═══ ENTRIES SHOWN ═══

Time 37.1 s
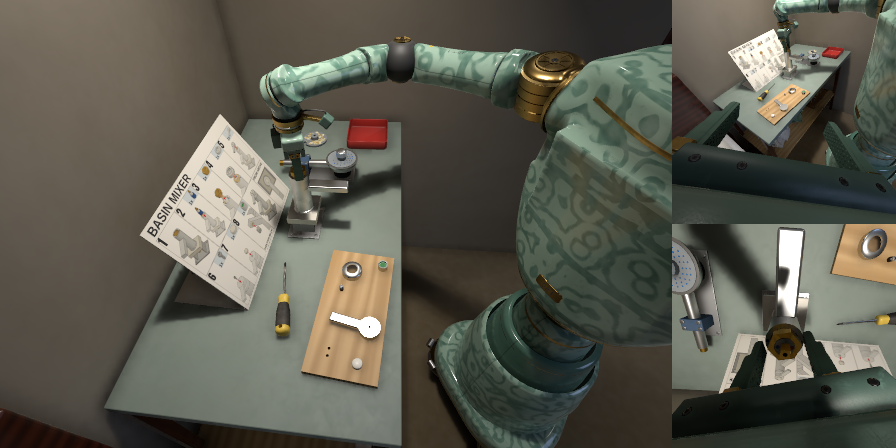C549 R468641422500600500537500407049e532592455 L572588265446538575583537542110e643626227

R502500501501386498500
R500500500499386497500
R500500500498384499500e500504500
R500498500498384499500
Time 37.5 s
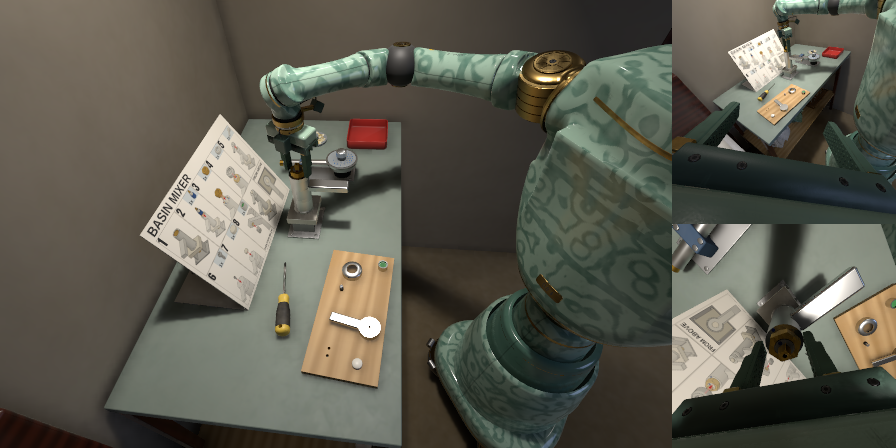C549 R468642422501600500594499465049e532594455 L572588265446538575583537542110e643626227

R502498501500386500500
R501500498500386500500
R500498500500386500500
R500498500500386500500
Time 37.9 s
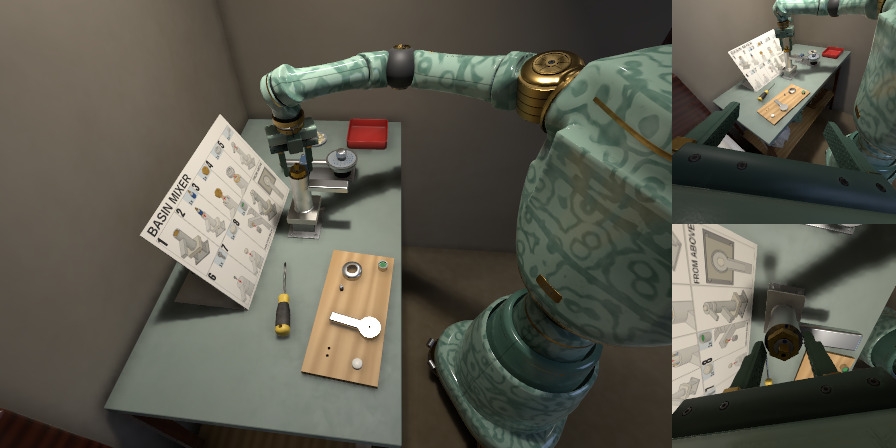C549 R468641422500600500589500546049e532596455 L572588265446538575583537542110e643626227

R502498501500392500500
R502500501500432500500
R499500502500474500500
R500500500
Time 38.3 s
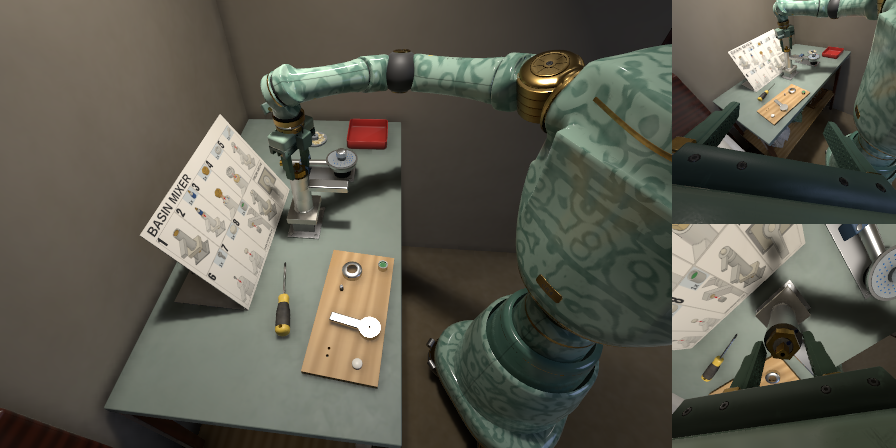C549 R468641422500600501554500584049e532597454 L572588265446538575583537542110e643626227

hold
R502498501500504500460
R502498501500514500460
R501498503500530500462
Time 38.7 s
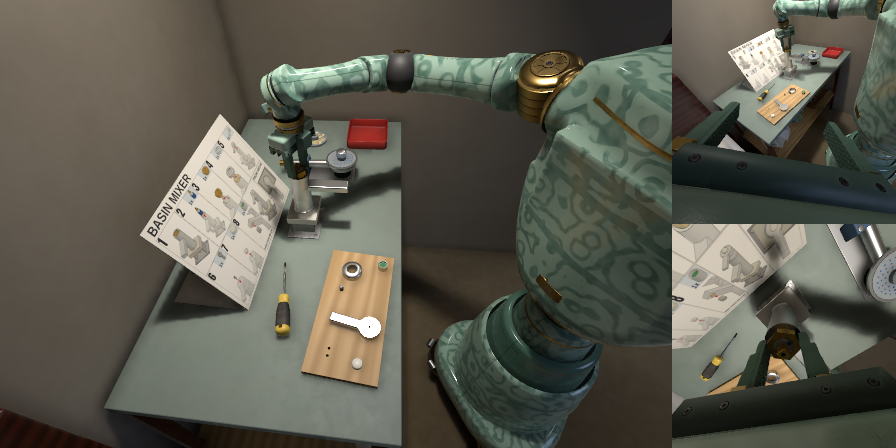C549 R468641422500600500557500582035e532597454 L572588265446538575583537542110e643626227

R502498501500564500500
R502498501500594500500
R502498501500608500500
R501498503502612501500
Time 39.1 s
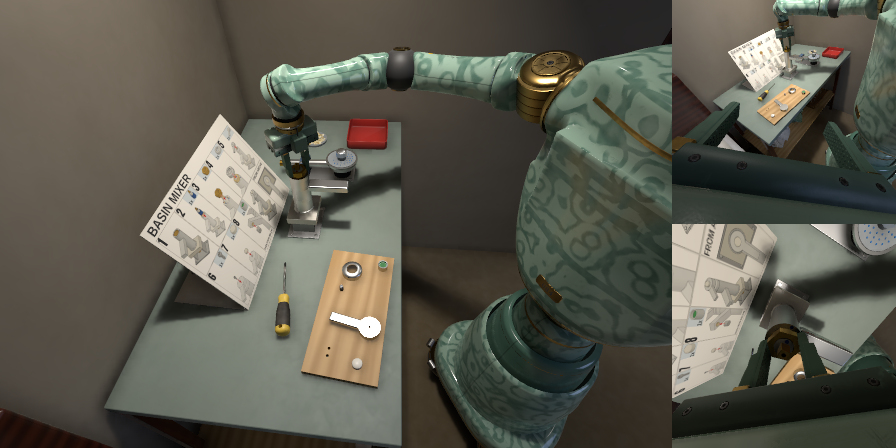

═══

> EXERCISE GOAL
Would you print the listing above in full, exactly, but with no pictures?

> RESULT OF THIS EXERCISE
Time 37.1 s
C549 R468641422500600500537500407049e532592455 L572588265446538575583537542110e643626227

R502500501501386498500
R500500500499386497500
R500500500498384499500e500504500
R500498500498384499500
Time 37.5 s
C549 R468642422501600500594499465049e532594455 L572588265446538575583537542110e643626227

R502498501500386500500
R501500498500386500500
R500498500500386500500
R500498500500386500500
Time 37.9 s
C549 R468641422500600500589500546049e532596455 L572588265446538575583537542110e643626227

R502498501500392500500
R502500501500432500500
R499500502500474500500
R500500500
Time 38.3 s
C549 R468641422500600501554500584049e532597454 L572588265446538575583537542110e643626227

hold
R502498501500504500460
R502498501500514500460
R501498503500530500462
Time 38.7 s
C549 R468641422500600500557500582035e532597454 L572588265446538575583537542110e643626227

R502498501500564500500
R502498501500594500500
R502498501500608500500
R501498503502612501500
Time 39.1 s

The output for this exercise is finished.